Шофёр Тоня и Михсергеич Советского Союза - страница 21



– А Радик тут причем?! В смысле это… Ну ты даешь, Загубина!

– Вам-то что, Павел Семенович? – Антонина насмешливо посмотрела на раскрасневшегося Шишкина, – чай будете с сахаром или с земляничным вареньем, мама вчера из Иглино летние запасы привезла?

– С земляничным, конечно! – сглотнул слюну завгар, но тут же опомнился: – нет, некогда мне. Я вот что, Загубина, хотел сказать. Тут понимаешь, у меня, сама понимаешь, жена Леля, понимаешь, очень строгая, дети, понимаешь, тоже капризные – это им подавай, то… Ну это, понимаешь…

– Да понимаю, понимаю! Не волнуйтесь вы, Павел Семенович! Не виноватый вы! – Антонина выключила газовую конфорку под чайником и зачем-то вылила из него воду в раковину.

– Ну я пойду тогда, – Шишкин встал, вышел из кухоньки, но в коридоре вдруг замялся и робко попросил: – ты хоть покажи этого, ну, Радика?

Антонина на секунду задумалась, потом скользнула в комнату и нежно вынесла сопящего младенца.

Павел Семенович вдруг расплылся в улыбке, закряхтел, вытянул губы трубочкой, сказал «у-тю-тю» и добавил:

– Ну какой же это Радик!

Когда Антонина унесла сына в комнату, Шишкин сунул в карман одиноко висящего на вешалке пальто, пошитого на уфимской швейной фабрике «Мир», новенький, хрустящий червонец.

* * *

Не прошло и получаса, как в дверь Антонины постучал уже сам Василий Загогуйла. Шагнул без приглашения в квартиру, небрежно поставил, почти бросил, на пол легкую картонную коробку:

– Вот, Идрисов по блату достал! Тут еще поэт Выдов в очередной раз нашелся, оказывается с каким-то Поповым ходил знакомиться, целую неделю, говорит, стихами боролись, ну и поэму тебе написал, «Вольтова дуга» называется.
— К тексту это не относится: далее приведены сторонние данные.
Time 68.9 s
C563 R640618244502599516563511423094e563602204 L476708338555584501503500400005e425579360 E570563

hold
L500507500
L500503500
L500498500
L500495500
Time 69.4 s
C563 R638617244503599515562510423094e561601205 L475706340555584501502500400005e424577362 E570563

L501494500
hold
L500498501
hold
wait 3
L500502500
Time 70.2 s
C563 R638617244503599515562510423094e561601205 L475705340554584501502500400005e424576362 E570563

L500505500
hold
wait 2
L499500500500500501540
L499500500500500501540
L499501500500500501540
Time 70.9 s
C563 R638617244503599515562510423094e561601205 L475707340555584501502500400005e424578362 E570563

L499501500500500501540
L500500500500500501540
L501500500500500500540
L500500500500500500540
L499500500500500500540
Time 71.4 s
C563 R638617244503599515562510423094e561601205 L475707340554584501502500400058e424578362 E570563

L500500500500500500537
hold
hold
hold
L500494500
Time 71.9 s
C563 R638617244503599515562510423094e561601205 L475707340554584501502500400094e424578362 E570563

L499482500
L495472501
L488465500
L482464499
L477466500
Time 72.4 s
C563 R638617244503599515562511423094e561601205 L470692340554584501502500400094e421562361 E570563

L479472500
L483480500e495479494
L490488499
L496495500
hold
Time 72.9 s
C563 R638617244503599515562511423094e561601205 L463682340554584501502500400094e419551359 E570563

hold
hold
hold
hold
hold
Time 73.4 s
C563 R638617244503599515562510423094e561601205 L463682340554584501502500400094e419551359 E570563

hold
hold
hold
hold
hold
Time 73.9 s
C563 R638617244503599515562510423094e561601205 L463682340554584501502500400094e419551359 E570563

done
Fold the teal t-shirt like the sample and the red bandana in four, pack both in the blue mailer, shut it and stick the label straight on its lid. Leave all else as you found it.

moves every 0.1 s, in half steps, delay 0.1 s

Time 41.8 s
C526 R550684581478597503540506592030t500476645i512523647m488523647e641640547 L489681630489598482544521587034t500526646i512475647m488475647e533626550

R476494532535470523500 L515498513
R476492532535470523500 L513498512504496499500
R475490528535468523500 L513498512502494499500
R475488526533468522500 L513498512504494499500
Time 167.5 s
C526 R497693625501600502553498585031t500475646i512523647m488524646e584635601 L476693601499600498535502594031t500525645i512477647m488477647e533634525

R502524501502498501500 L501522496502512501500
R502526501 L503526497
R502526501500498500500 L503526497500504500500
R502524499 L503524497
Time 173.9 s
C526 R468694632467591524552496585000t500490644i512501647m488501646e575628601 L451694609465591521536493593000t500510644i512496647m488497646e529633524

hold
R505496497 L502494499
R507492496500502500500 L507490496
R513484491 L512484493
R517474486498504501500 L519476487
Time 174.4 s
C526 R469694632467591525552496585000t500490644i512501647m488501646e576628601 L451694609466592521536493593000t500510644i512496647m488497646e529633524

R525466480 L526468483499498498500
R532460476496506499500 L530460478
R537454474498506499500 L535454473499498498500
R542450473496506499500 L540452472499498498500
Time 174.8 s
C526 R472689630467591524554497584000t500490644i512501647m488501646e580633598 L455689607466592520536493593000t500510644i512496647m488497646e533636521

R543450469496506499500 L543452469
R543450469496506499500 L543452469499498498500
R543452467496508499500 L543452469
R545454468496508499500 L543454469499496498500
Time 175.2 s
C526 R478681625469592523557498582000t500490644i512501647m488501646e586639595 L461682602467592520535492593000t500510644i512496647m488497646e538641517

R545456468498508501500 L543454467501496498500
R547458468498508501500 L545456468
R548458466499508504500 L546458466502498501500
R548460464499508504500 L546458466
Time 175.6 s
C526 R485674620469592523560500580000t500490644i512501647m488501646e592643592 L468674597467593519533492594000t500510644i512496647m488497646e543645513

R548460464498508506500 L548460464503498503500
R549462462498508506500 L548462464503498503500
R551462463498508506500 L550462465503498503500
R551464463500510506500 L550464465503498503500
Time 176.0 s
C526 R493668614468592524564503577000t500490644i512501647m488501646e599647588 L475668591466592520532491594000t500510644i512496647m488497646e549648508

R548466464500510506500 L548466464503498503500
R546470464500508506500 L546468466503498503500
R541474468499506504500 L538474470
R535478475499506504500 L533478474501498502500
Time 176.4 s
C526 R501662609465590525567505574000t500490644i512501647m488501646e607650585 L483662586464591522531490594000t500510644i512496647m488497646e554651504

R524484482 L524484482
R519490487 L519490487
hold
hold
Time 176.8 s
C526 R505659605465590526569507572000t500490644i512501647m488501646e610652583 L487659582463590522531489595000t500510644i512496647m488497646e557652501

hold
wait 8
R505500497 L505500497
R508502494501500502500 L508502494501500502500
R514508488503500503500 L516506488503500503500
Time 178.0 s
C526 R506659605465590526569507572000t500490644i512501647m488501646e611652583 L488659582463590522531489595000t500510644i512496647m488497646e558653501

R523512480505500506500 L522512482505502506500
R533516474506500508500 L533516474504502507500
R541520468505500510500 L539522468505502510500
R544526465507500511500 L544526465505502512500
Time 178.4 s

Василий достал из левого внутреннего кармана модного дерматинового пиджака от Жоржика Кукина школьные тетрадные листки в клеточку, исписанные мелким, пляшущим «эх, яблочко!» почерком.

– Ну, и мы в бригаде тоже по стишку сбросились, – добавил он к тетрадным листкам вынутый из правого внутреннего кармана замызганный, но довольно пухлый конверт с зелеными трешками и синими пятерками.

Василий, довольный своей остротой, бережно вытянул из заднего кармана джинс плоскую, сваренную из нержавейки фляжку и поднял журавлиную ногу, чтобы шагнуть на кухню.

– Обувь сними! – ударила кулаком в хлипкую печень Васьки Антонина, – маленький в доме!

Василий, чуть не охнул и тут же испугался: не слишком ли много скопилось в его организме цирроза? Потом пугливым новобранцем быстро сбросил зимние сапоги на каблуках и чуть не встал по стойке смирно. Антонина, положив конверт на коробку четвертой дюралевой сушилки и, протянув Загогуйле домашние тапки, неожиданно поразилась не такому уж и высокому росту всегда такого длинного Василия, а взглянув на его синие с черными влажными пятнами носки, решила задним умом, что не надо было заставлять гостя разуваться.

Сев за стол, Василий налил из своей фляжки в нетронутую Шишкиным массивную кружку Туймазинского фарфорового завода три «булька», выпил и тут же приосанился:

– Когда в Афганистане в ГРУ служил, мы ночью в душманском тылу по «булькам» наркомовские сто грамм наливали – вот привычка и осталась.

– У тебя же, Василий, плоскостопье, – какое ГРУ? – Антонина хотела усмехнуться, но лишь вздохнула: – И эту байку в вашей компании обычно рассказывает Ричард Ишбулдыевич.

– Ну и что? Общая такая шутка. А ты что же, не в нашей теперь компании? – осклабился Загогуйла.